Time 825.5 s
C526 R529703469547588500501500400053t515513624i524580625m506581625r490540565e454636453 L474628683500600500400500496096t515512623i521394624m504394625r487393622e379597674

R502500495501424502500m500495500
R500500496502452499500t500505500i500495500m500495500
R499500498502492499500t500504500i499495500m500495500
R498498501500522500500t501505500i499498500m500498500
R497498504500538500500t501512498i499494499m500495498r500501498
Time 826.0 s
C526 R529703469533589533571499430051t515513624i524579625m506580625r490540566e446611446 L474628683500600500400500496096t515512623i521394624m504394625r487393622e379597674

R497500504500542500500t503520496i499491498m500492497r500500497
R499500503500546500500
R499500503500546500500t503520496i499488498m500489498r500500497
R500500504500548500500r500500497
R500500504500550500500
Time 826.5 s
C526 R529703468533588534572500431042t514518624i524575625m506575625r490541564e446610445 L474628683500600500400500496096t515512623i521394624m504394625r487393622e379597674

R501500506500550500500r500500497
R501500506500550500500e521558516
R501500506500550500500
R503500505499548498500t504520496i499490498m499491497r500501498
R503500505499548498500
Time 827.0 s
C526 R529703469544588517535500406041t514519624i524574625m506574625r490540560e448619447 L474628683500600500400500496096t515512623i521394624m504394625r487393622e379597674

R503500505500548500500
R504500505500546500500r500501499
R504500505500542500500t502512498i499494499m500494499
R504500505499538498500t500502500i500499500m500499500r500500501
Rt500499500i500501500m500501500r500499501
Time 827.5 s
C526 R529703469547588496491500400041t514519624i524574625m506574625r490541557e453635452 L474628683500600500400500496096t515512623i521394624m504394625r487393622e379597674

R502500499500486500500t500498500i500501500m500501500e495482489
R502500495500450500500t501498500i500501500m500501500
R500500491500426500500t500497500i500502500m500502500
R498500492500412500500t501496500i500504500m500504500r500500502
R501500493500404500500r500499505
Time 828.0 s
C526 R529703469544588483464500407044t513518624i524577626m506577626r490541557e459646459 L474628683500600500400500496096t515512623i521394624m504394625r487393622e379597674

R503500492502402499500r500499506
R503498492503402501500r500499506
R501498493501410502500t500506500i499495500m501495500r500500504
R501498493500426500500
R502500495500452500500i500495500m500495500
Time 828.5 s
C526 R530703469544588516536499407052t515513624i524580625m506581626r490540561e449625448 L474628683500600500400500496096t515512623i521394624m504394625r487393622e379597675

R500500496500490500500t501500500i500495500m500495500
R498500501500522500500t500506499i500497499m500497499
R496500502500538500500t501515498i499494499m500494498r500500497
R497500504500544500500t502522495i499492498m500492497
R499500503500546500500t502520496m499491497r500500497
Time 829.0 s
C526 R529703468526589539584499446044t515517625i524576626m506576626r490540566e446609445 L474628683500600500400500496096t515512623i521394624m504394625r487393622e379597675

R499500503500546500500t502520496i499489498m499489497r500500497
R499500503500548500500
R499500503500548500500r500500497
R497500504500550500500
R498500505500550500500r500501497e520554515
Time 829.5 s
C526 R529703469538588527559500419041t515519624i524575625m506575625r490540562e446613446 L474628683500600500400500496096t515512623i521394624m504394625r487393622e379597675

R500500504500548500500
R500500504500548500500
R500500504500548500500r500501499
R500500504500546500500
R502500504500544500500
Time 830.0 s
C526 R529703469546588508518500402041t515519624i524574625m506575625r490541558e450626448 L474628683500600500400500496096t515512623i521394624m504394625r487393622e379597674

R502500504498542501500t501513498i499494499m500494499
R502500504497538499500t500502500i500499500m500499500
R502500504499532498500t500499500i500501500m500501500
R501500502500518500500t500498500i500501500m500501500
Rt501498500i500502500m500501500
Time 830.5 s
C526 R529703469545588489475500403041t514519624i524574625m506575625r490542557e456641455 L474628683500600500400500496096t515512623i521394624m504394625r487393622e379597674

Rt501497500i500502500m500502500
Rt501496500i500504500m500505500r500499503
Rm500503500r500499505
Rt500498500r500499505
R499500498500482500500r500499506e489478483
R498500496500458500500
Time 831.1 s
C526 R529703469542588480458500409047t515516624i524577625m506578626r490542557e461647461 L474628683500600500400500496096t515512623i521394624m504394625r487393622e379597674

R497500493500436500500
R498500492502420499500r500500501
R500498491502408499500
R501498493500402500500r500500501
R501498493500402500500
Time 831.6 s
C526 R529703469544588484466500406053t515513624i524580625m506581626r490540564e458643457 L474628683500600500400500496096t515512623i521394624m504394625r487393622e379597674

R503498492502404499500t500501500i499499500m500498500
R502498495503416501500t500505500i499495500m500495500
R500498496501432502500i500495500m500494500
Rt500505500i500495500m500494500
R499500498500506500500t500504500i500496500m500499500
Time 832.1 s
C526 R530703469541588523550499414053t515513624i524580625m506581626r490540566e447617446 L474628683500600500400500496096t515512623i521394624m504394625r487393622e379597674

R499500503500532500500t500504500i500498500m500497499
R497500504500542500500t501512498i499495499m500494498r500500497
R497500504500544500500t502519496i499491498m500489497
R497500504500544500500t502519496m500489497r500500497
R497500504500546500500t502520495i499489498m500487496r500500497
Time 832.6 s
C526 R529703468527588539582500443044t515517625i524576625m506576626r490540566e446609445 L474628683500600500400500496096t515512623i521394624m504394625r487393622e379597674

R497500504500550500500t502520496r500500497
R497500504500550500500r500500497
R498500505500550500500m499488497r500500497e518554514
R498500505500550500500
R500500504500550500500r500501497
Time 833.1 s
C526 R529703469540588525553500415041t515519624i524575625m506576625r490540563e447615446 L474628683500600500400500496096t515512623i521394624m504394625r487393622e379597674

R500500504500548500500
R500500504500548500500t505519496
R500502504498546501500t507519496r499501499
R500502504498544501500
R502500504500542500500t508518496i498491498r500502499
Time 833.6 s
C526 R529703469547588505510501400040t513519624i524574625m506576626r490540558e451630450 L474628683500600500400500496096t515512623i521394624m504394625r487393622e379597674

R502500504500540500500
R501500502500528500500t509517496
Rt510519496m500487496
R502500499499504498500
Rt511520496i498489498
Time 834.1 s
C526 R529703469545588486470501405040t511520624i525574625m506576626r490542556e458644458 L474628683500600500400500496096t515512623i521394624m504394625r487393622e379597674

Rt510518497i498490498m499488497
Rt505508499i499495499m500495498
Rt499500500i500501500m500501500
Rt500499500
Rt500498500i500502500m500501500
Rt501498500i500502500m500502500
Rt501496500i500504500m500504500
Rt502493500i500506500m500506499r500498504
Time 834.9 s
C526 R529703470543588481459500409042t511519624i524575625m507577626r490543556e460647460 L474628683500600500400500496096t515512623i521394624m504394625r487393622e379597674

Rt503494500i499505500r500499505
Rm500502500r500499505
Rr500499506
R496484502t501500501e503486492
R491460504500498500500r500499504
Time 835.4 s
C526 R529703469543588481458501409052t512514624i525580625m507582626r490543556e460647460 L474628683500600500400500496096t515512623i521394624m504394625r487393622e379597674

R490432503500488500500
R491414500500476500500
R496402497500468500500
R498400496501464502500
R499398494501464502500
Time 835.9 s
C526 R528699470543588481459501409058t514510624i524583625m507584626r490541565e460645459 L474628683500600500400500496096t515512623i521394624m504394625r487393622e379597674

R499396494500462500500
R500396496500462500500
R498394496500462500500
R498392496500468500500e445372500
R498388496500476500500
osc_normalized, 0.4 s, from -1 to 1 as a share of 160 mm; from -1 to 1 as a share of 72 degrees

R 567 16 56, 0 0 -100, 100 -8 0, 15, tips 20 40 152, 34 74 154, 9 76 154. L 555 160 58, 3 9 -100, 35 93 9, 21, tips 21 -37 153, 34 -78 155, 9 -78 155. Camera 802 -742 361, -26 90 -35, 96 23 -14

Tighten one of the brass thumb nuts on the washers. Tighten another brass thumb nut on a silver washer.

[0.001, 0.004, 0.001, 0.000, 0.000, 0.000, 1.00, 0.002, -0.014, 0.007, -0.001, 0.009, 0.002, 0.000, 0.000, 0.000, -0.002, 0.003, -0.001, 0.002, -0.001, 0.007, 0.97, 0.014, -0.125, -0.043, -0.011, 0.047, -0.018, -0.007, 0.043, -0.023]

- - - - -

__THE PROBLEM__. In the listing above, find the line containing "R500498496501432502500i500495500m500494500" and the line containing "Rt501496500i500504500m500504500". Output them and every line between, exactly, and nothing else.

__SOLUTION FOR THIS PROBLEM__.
R500498496501432502500i500495500m500494500
Rt500505500i500495500m500494500
R499500498500506500500t500504500i500496500m500499500
Time 832.1 s
C526 R530703469541588523550499414053t515513624i524580625m506581626r490540566e447617446 L474628683500600500400500496096t515512623i521394624m504394625r487393622e379597674

R499500503500532500500t500504500i500498500m500497499
R497500504500542500500t501512498i499495499m500494498r500500497
R497500504500544500500t502519496i499491498m500489497
R497500504500544500500t502519496m500489497r500500497
R497500504500546500500t502520495i499489498m500487496r500500497
Time 832.6 s
C526 R529703468527588539582500443044t515517625i524576625m506576626r490540566e446609445 L474628683500600500400500496096t515512623i521394624m504394625r487393622e379597674

R497500504500550500500t502520496r500500497
R497500504500550500500r500500497
R498500505500550500500m499488497r500500497e518554514
R498500505500550500500
R500500504500550500500r500501497
Time 833.1 s
C526 R529703469540588525553500415041t515519624i524575625m506576625r490540563e447615446 L474628683500600500400500496096t515512623i521394624m504394625r487393622e379597674

R500500504500548500500
R500500504500548500500t505519496
R500502504498546501500t507519496r499501499
R500502504498544501500
R502500504500542500500t508518496i498491498r500502499
Time 833.6 s
C526 R529703469547588505510501400040t513519624i524574625m506576626r490540558e451630450 L474628683500600500400500496096t515512623i521394624m504394625r487393622e379597674

R502500504500540500500
R501500502500528500500t509517496
Rt510519496m500487496
R502500499499504498500
Rt511520496i498489498
Time 834.1 s
C526 R529703469545588486470501405040t511520624i525574625m506576626r490542556e458644458 L474628683500600500400500496096t515512623i521394624m504394625r487393622e379597674

Rt510518497i498490498m499488497
Rt505508499i499495499m500495498
Rt499500500i500501500m500501500
Rt500499500
Rt500498500i500502500m500501500
Rt501498500i500502500m500502500
Rt501496500i500504500m500504500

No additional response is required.